20th Century Fox: Riding high on the phenom that was Deadpool (which bucked every trend imaginable and became a super hit despite it’s R-rating and February release), Fox had high hopes for this summer. The first hit to those hopes was X-Men Apocalypse, which received a lukewarm reception from North American audiences at best (fortunately Professor X and his troop were popular enough oversea for Fox to turn a small profit on the ninth film in the X franchise). Mike and Dave Need Wedding Dates barely stumbled out of the red ink but nothing could ease the burn that was Ice Age Collision Course. Ice Age was the lone animated flick that didn’t hit this summer and the fifth film in the franchise could only draw 61 million domestically. And while it’s overseas performance was strong, it wasn’t nearly enough to overcome its 105 million dollar budget.
But none of that comes anywhere close to this summer’s piece de resistance of failure. Fox thought it had another galactic blockbuster on its hands with the long awaited sequel to its 1996 hit Independence Day. But when Independence Day Resurgence opened almost twenty years to the day the original did, it was pretty much ignored by audiences. Despite having a 165 million dollar budget (and millions more spent to promote it), Resurgence only scraped together 102 million before vanishing from theatres.
Big Budget Franchises: Independence Day Resurgence. Ice Age Collision Course. Warcraft. Star Trek Beyond. X-Men Apocalypse. Now You See Me 2. The BFG. Teenage Mutant Ninja Turtles 2. Alice Through The Looking Glass. Ghostbusters. These movies had three things in common. 1) Aside from Warcraft and The BFG, they were all sequels or remakes, each belonging to popular and fan favoured franchises. 2) Their performances ranged between disappointing to disastrous, often resulting in their studios losing money or merely breaking even. 3) And they all had large to massive budgets.

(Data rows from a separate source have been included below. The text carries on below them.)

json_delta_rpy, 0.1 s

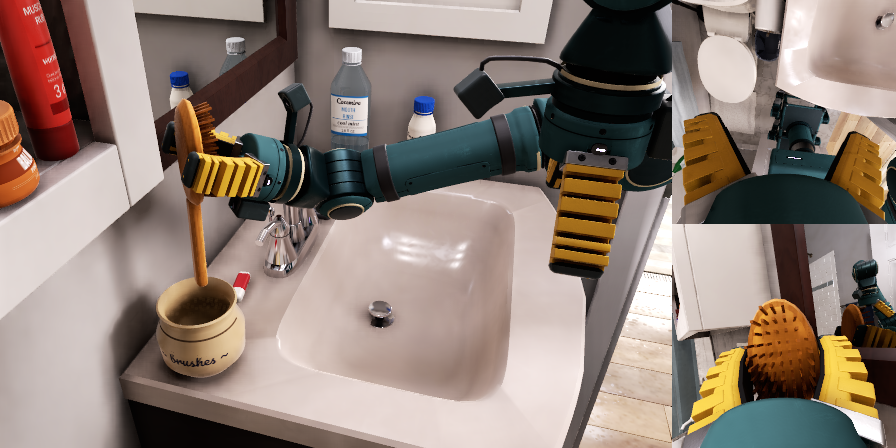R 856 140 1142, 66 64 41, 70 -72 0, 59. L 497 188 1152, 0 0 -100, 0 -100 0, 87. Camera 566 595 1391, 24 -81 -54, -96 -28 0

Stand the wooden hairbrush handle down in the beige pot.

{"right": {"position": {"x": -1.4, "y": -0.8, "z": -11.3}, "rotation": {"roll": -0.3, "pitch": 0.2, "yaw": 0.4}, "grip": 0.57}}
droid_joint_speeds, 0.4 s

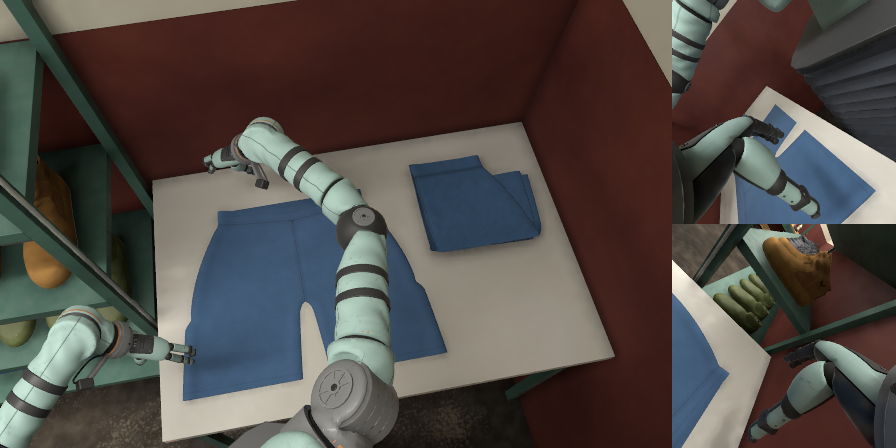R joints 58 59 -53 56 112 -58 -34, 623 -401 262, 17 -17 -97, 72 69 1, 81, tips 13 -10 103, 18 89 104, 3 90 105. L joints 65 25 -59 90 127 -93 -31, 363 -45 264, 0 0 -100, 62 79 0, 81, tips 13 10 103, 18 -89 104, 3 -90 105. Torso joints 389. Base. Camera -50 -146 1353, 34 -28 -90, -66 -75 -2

Given how many small budget movies performed so well and how many big budget gambles failed, could we soon see a shift in the Hollywood paradigm? While Warner Bros. seems to have perfected the formula of supporting their tent pole releases with cheaper yet successful films, don’t be surprised to see studios like Fox re-evaluating their business model after Labour Day.
Civility: Quick, jump on a movie site and tell everyone how much you hated Suicide Squad. Maybe venture to a Star Trek message board and inform the world of your undying love for Star Trek Beyond. And if your feeling really brave, visit any corner of the Internet and scream how much you thought Ghostbusters rocked. Then duck. Somewhere along the way, discussing movies online became a more dangerous blood sport then discussing politics, religion and vaccination.
The online flame wars had already been ignited by last March’s Batman Vs. Superman (a battle that had a brief second round when the “ultimate” Blu-ray and DVD editions arrived in June), but this summer saw them hit an all time high.
Easily the biggest example was the ongoing Leslie Jones affair. Jones was singled out by the mammoth Ghostbusters-hating mob shortly after the movie was released and she briefly quit Twitter following a tsunami of racist and sexist abuse (spearheaded by Breitbart writer and alt-right personality Milo Yiannapoulis, who was handed a lifetime suspension as a result). But it didn’t end there. Recently Jones’ phone was hacked and personal information along with selfies, nude pictures and even images of her driver’s license and passport were posted to her website.
All because she was in Ghostbusters.
We’ve seen this tread for the past few years (almost exclusively targeting female performers) but it reached an all time high this summer. And it doesn’t look like its getting better any time soon.
Box Office Round Up returns September 18. In the meantime stay safe and enjoy your Labour Day long weekend.